Todos os habitantes de Roma desejavam distanciar-se da zona
comburente.
Ninguém mais se atrevia a atacar a fogueira indômita. O
segundo dia apresentou-se com o mesmo espetáculo inesquecível.
Os populares desistiram de salvar alguma coisa; contentavam-se
em poder enterrar os mortos sem conta, encontrados nos locais
de possível acesso. Dezenas de pessoas percorriam as ruas em
gargalhadas de horrível acento; a loucura generalizava-se
entre as criaturas mais impressionáveis. Macas improvisadas
conduziam feridos sem destino certo. Longas procissões
invadiam os santuários para salvar as suntuosas imagens dos
deuses. Milhares de mulheres acompanhavam a figura impassível
dos numes tutelares, em dolorosas súplicas, fazendo votos de
penosos sacrifícios, em vozes estentóricas. Homens piedosos
apanhavam, no remoinho das multidões estonteadas, as crianças
massacradas ou apenas feridas. Toda a zona de acesso a Via
Ápia, em direção de Alba Longa, estava entupida de retirantes
apressados e desiludidos.
Centenas de mães gritavam pelos filhinhos desaparecidos e, não
raro, tomavam-se providências, à pressa, para socorrer as que
enlouqueciam. A população em peso desejava abandonar a cidade,
ao mesmo tempo. A situação tornara-se perigosa. A turba
amotinada atacava as liteiras dos patrícios. Somente os
cavaleiros desassombrados conseguiam romper a mole humana,
provocando novas blasfêmias e lamentações.
O fogo já havia devorado, quase totalmente, os palacetes
nobres e preciosos das Carinas e continuava destroçando os
bairros romanos, entre os vales e as colinas, onde a população
era muito densa. Durante uma semana, dia e noite, lavrou o
fogo destruidor, espalhando desolações e ruínas. Das catorze
circunscrições em que se dividia a metrópole imperial, apenas
quatro ficaram incólumes. Três eram um aluvião de escombros
fumegantes e as outras sete conservavam tão só alguns
vestígios dos edifícios mais preciosos.
O imperador estava em Áncio (Antium), quando irrompeu a
fogueira por ele mesmo idealizada, pois a verdade é que,
desejoso de edificar uma cidade nova com os imensos recursos
financeiros que chegavam das províncias tributárias, projetara
o incêndio famoso, assim vencendo a oposição do povo, que não
desejava a transferência dos santuários.
Além dessa medida de ordem urbanística, o filho de Agripina
caracterizava-se, em tudo, pela sua originalidade satânica.

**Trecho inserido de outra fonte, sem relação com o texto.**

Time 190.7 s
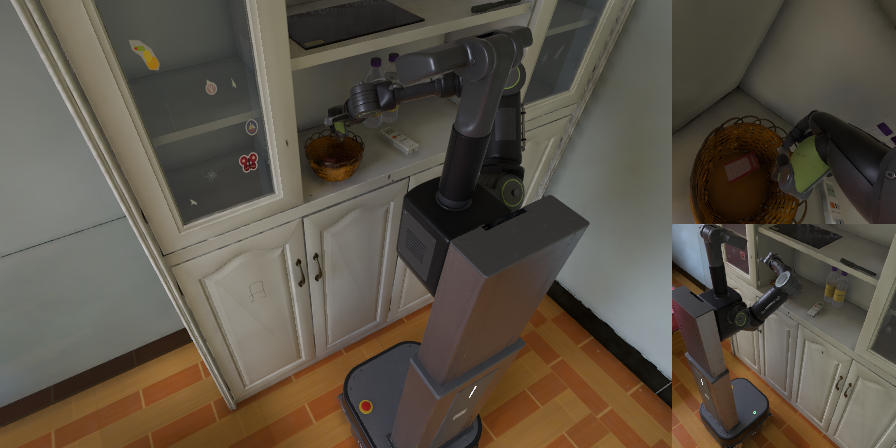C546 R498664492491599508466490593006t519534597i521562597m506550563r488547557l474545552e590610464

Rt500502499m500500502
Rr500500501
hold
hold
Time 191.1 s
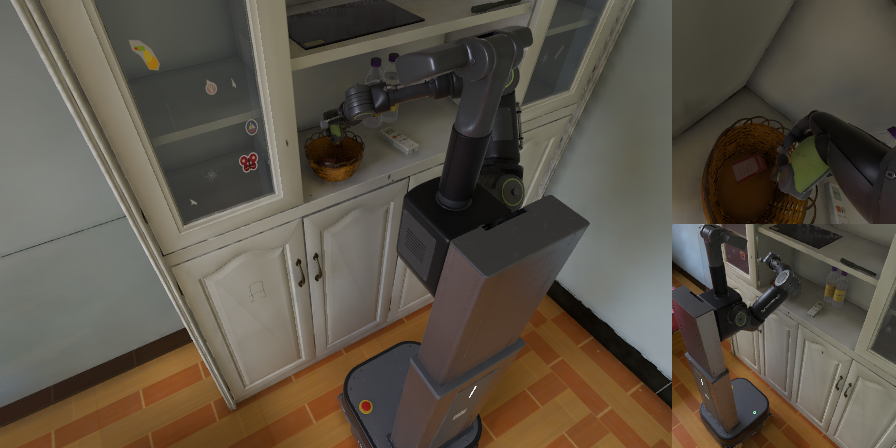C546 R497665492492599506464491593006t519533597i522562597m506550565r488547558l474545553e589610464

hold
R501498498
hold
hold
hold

Presumindo-se genial artista, não passava de monstruoso
histrião, assinalando a sua passagem pela vida pública com
crimes indeléveis e odiosos. Não seria interessante apresentar
ao mundo uma Roma em chamas? Nenhum espetáculo, a seus olhos,
seria inesquecível como esse. Depois das cinzas mortas,
reedificaria os bairros destruídos. Seria generoso para com as
vítimas da imensa catástrofe. Passaria à história do Império
como administrador magnânimo e amigo dos súditos sofredores.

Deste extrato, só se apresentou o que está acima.